Baia on Italy’s west coast was once a place of debauchery and excess for the Roman upper class. Until the place literally sank because the sea swallowed it. You can still admire the ruins of the ancient city in the water today. But nobody knows for how much longer.
In the shallow sea waters off the Italian coastal town of Pozzuoli, about 30 kilometers from Naples, lies the Atlantis of Italy. We are talking about the lost city of Baia, also known by another name: the “Las Vegas of the Roman Empire”. Because up until about 2000 years ago, Baia was a place of unimaginable debauchery and excess, built for the Roman upper class. This is where the super-rich came to do business, relax at the city’s spas, or just to party.
As the ” BBC ” reports, the list of illustrious guests here reads like a “Who’s Who” of the Roman Empire. Accordingly, the famous writer Cicero had a second home here, as did the poet Virgil and the philosopher Pliny. According to legend, Egyptian Queen Cleopatra escaped from her captors after killing her lover Julius Caesar in 44 BC in Baia. And the Roman emperor Claudius was poisoned here by his own wife so that her son Nero could ascend the Roman imperial throne.
Pleasure gardens and thermal baths
The great asset of Baia were its thermal baths, which had hot medicinal waters due to volcanic activity in the ground under Baia. The mild climate on the west coast of Italy also played its part in the Roman upper class discovering the place for themselves.

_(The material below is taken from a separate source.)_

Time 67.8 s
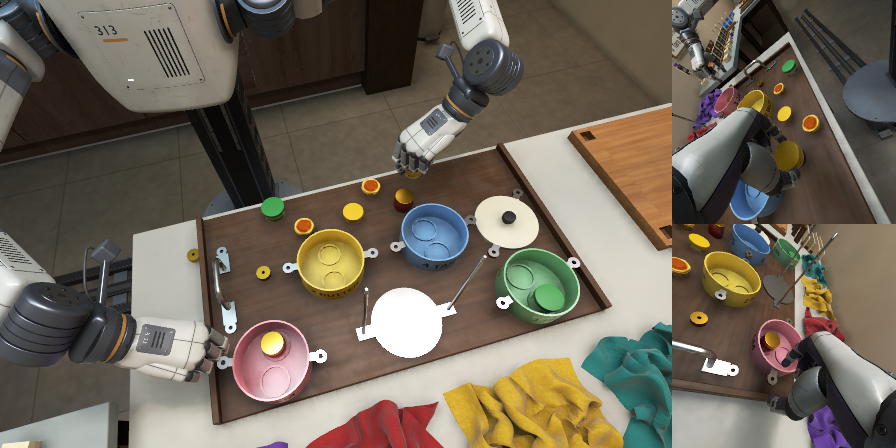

Squares paved with mosaics, houses made of volcanic stone and private pleasure gardens such as the Nymphaeum of Emperor Claudius, some of which still exist today, show how luxurious Baia must have been.
However, so much decadence could only displease the gods, and so the sinkhole of Baia met his fate. The volcanic activity in the area caused the earth to rise and fall here over the centuries, and Baia was slowly submerged by the Mediterranean Sea. Its ruins still lie in the water, which is on average six meters deep, and so the place has been given a new nickname: the Atlantis of Italy.
Italy’s Atlantis is open to tourists
The sunken city first came to public attention again in the 1940s when a pilot managed an aerial view of the ruins in shallow water. Geologists then began to take an interest in Baia. However, it was not until the 1960s that the facility was officially explored by submarine for the first time.
The investigations that photographers, divers and historians have made since then have established Baia’s reputation as the “Las Vegas of the Roman Empire”. With the help of 3D scanning technology, they resurrected the ancient city in all its luxury on the computer. Since 2002, the site has also been accessible to tourism as a protected underwater area. You can approach Baia in different ways. On the one hand, glass-bottom boats regularly visit the place, thanks to which you can get an overview. If you want to get even closer, you can either dive or snorkel.
Will Baia finally go under?
However, many of the statues that can still be seen underwater today are replicas. The originals are in a museum on land. Just like a part of Baia that is above sea level today. This was excavated in the 1950s by Amedeo Maiuri, who also opened up the ruins of Herculaneum and Pompeii. But if you want to visit the Baia under water with your own eyes, you had better hurry.
Because scientists have predicted further volcanic activity for the region in the future. This could finally destroy the surviving ruins of Baia. In addition, diving or snorkeling would then be too unsafe to allow tourism here. And so it is to be feared that Baia, the Atlantis of Italy, could one day perish forever.